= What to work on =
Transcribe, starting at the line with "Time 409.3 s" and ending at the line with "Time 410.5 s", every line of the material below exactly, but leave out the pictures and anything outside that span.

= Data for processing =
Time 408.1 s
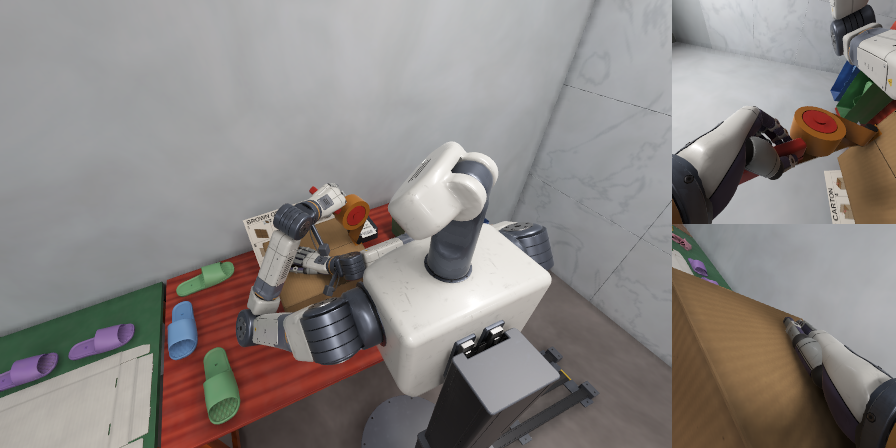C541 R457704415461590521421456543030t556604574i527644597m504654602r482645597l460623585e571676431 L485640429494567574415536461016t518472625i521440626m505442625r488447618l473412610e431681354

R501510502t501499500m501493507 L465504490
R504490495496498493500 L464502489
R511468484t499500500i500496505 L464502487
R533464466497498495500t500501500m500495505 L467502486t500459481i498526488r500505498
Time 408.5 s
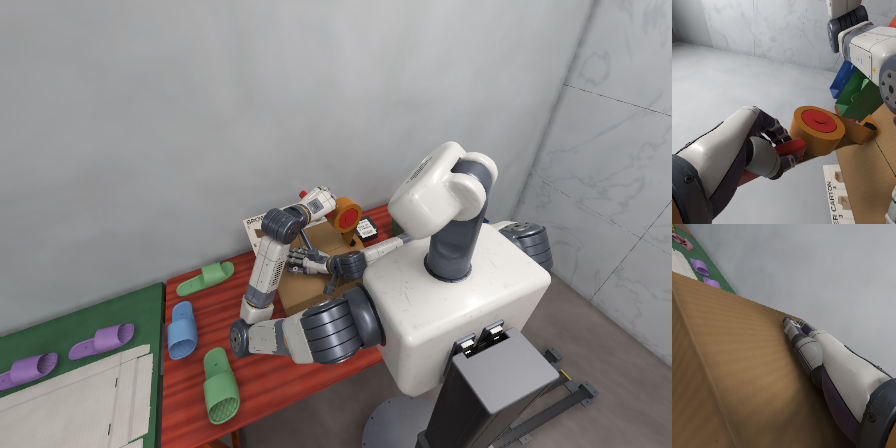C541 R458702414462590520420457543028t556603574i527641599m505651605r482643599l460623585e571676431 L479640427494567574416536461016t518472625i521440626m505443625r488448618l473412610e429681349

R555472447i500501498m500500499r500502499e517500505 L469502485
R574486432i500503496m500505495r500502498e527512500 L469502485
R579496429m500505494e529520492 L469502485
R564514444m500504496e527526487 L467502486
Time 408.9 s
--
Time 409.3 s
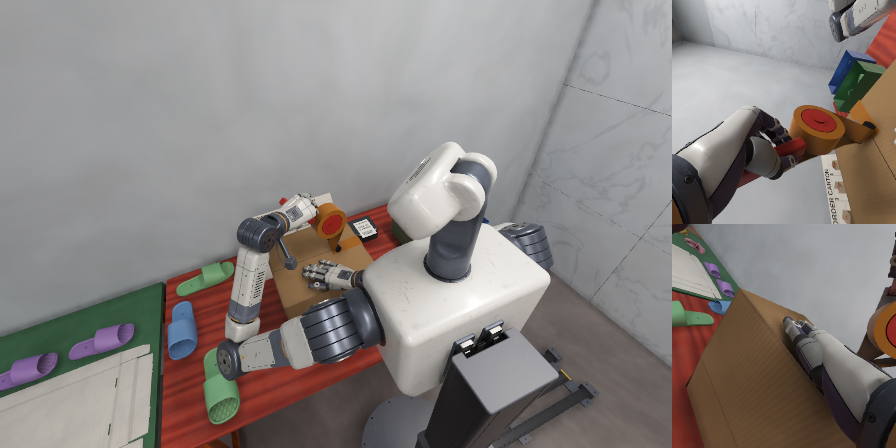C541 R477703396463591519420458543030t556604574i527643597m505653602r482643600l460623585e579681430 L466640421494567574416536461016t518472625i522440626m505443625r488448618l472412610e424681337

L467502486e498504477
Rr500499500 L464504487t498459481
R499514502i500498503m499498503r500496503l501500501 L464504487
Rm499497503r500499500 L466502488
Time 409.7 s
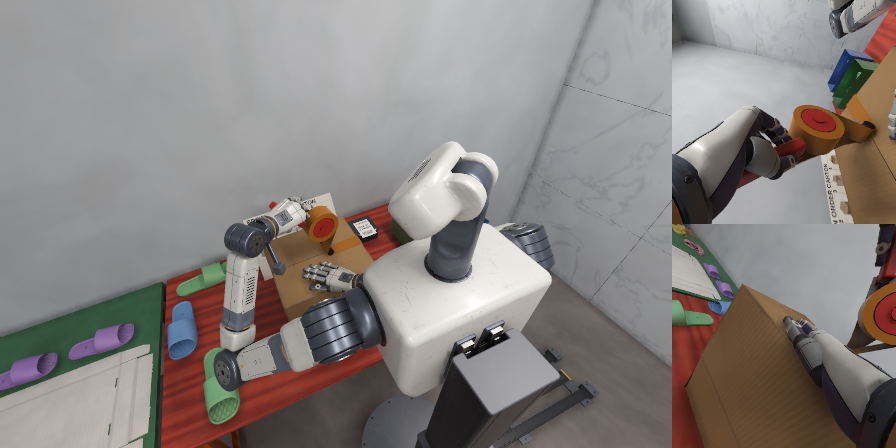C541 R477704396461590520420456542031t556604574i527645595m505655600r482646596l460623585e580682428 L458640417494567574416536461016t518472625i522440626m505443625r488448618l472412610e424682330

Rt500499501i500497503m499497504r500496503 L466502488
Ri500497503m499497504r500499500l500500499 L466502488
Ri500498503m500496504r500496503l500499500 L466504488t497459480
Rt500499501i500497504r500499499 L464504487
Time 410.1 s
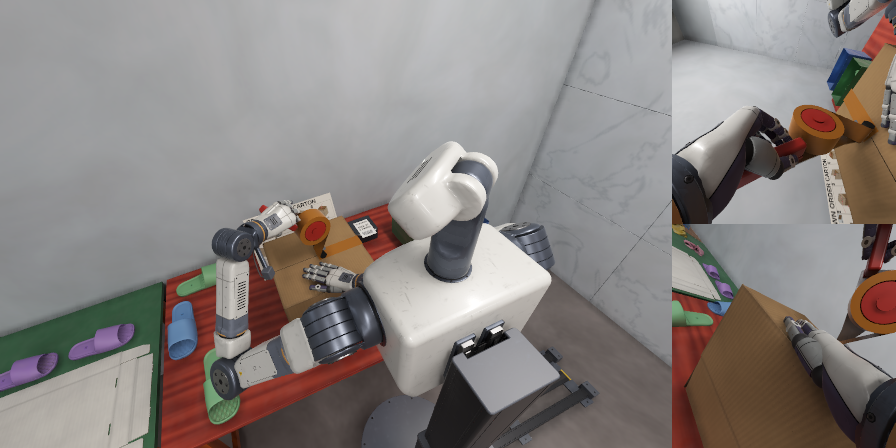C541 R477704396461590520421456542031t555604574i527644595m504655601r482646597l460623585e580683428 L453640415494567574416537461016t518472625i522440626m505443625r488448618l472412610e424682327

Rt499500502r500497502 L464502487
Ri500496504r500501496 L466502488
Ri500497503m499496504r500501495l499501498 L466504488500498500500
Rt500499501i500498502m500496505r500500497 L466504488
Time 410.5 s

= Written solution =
Time 409.3 s
C541 R477703396463591519420458543030t556604574i527643597m505653602r482643600l460623585e579681430 L466640421494567574416536461016t518472625i522440626m505443625r488448618l472412610e424681337

L467502486e498504477
Rr500499500 L464504487t498459481
R499514502i500498503m499498503r500496503l501500501 L464504487
Rm499497503r500499500 L466502488
Time 409.7 s
C541 R477704396461590520420456542031t556604574i527645595m505655600r482646596l460623585e580682428 L458640417494567574416536461016t518472625i522440626m505443625r488448618l472412610e424682330

Rt500499501i500497503m499497504r500496503 L466502488
Ri500497503m499497504r500499500l500500499 L466502488
Ri500498503m500496504r500496503l500499500 L466504488t497459480
Rt500499501i500497504r500499499 L464504487
Time 410.1 s
C541 R477704396461590520421456542031t555604574i527644595m504655601r482646597l460623585e580683428 L453640415494567574416537461016t518472625i522440626m505443625r488448618l472412610e424682327

Rt499500502r500497502 L464502487
Ri500496504r500501496 L466502488
Ri500497503m499496504r500501495l499501498 L466504488500498500500
Rt500499501i500498502m500496505r500500497 L466504488
Time 410.5 s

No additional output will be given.